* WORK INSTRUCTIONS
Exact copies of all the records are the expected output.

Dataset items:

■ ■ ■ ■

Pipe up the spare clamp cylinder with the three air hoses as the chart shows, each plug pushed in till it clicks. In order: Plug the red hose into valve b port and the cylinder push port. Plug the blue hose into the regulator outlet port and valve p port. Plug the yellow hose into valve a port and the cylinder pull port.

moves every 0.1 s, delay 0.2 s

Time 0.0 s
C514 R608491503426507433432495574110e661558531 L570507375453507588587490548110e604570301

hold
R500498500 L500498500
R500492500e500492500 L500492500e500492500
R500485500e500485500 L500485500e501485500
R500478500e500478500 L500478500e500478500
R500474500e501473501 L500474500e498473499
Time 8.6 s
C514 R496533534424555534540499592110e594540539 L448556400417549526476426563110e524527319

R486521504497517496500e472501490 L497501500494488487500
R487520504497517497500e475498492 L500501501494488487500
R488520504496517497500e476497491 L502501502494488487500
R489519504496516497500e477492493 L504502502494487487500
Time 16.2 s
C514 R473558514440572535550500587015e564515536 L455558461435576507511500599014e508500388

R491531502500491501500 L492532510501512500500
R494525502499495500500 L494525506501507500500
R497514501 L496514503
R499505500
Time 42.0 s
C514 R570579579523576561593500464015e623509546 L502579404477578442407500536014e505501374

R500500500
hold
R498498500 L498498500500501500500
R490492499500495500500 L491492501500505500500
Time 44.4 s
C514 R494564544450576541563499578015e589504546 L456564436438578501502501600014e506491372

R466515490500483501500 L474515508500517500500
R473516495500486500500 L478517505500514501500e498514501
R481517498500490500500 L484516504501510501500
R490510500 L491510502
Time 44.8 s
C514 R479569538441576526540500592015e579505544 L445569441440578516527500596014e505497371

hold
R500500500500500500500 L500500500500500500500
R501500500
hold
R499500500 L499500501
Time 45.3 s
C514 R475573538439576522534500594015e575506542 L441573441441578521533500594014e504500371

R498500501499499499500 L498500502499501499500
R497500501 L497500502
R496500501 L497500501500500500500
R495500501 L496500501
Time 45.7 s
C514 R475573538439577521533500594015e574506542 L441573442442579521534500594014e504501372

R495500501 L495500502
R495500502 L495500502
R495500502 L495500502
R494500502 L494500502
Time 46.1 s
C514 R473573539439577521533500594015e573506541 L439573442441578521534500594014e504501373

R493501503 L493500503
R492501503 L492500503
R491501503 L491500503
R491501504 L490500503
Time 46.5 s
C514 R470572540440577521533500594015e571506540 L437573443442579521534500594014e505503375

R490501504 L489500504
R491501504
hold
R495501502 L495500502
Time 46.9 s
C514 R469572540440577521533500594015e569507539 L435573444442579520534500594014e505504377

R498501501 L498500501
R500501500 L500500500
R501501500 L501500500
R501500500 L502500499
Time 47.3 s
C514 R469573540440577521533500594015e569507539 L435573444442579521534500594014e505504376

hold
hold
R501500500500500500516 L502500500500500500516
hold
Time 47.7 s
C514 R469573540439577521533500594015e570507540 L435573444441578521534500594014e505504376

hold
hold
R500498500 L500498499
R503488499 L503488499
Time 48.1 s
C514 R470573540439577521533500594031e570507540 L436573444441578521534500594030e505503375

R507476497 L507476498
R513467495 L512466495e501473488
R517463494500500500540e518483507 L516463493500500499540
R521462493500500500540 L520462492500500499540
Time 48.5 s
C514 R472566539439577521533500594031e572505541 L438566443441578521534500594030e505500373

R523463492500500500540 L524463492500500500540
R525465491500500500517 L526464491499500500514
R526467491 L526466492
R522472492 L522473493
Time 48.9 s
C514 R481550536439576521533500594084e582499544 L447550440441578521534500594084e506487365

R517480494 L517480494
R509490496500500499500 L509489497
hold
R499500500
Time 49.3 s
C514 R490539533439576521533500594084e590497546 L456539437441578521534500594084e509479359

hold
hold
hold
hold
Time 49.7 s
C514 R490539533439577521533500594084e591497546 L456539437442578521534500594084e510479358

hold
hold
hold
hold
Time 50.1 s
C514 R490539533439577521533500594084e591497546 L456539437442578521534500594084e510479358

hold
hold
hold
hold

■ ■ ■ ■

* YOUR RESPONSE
Pipe up the spare clamp cylinder with the three air hoses as the chart shows, each plug pushed in till it clicks. In order: Plug the red hose into valve b port and the cylinder push port. Plug the blue hose into the regulator outlet port and valve p port. Plug the yellow hose into valve a port and the cylinder pull port.

moves every 0.1 s, delay 0.2 s

Time 0.0 s
C514 R608491503426507433432495574110e661558531 L570507375453507588587490548110e604570301

hold
R500498500 L500498500
R500492500e500492500 L500492500e500492500
R500485500e500485500 L500485500e501485500
R500478500e500478500 L500478500e500478500
R500474500e501473501 L500474500e498473499
Time 8.6 s
C514 R496533534424555534540499592110e594540539 L448556400417549526476426563110e524527319

R486521504497517496500e472501490 L497501500494488487500
R487520504497517497500e475498492 L500501501494488487500
R488520504496517497500e476497491 L502501502494488487500
R489519504496516497500e477492493 L504502502494487487500
Time 16.2 s
C514 R473558514440572535550500587015e564515536 L455558461435576507511500599014e508500388

R491531502500491501500 L492532510501512500500
R494525502499495500500 L494525506501507500500
R497514501 L496514503
R499505500
Time 42.0 s
C514 R570579579523576561593500464015e623509546 L502579404477578442407500536014e505501374

R500500500
hold
R498498500 L498498500500501500500
R490492499500495500500 L491492501500505500500
Time 44.4 s
C514 R494564544450576541563499578015e589504546 L456564436438578501502501600014e506491372

R466515490500483501500 L474515508500517500500
R473516495500486500500 L478517505500514501500e498514501
R481517498500490500500 L484516504501510501500
R490510500 L491510502
Time 44.8 s
C514 R479569538441576526540500592015e579505544 L445569441440578516527500596014e505497371

hold
R500500500500500500500 L500500500500500500500
R501500500
hold
R499500500 L499500501
Time 45.3 s
C514 R475573538439576522534500594015e575506542 L441573441441578521533500594014e504500371

R498500501499499499500 L498500502499501499500
R497500501 L497500502
R496500501 L497500501500500500500
R495500501 L496500501
Time 45.7 s
C514 R475573538439577521533500594015e574506542 L441573442442579521534500594014e504501372

R495500501 L495500502
R495500502 L495500502
R495500502 L495500502
R494500502 L494500502
Time 46.1 s
C514 R473573539439577521533500594015e573506541 L439573442441578521534500594014e504501373

R493501503 L493500503
R492501503 L492500503
R491501503 L491500503
R491501504 L490500503
Time 46.5 s
C514 R470572540440577521533500594015e571506540 L437573443442579521534500594014e505503375

R490501504 L489500504
R491501504
hold
R495501502 L495500502
Time 46.9 s
C514 R469572540440577521533500594015e569507539 L435573444442579520534500594014e505504377

R498501501 L498500501
R500501500 L500500500
R501501500 L501500500
R501500500 L502500499
Time 47.3 s
C514 R469573540440577521533500594015e569507539 L435573444442579521534500594014e505504376

hold
hold
R501500500500500500516 L502500500500500500516
hold
Time 47.7 s
C514 R469573540439577521533500594015e570507540 L435573444441578521534500594014e505504376

hold
hold
R500498500 L500498499
R503488499 L503488499
Time 48.1 s
C514 R470573540439577521533500594031e570507540 L436573444441578521534500594030e505503375

R507476497 L507476498
R513467495 L512466495e501473488
R517463494500500500540e518483507 L516463493500500499540
R521462493500500500540 L520462492500500499540
Time 48.5 s
C514 R472566539439577521533500594031e572505541 L438566443441578521534500594030e505500373

R523463492500500500540 L524463492500500500540
R525465491500500500517 L526464491499500500514
R526467491 L526466492
R522472492 L522473493
Time 48.9 s
C514 R481550536439576521533500594084e582499544 L447550440441578521534500594084e506487365

R517480494 L517480494
R509490496500500499500 L509489497
hold
R499500500
Time 49.3 s
C514 R490539533439576521533500594084e590497546 L456539437441578521534500594084e509479359

hold
hold
hold
hold
Time 49.7 s
C514 R490539533439577521533500594084e591497546 L456539437442578521534500594084e510479358

hold
hold
hold
hold
Time 50.1 s
C514 R490539533439577521533500594084e591497546 L456539437442578521534500594084e510479358

hold
hold
hold
hold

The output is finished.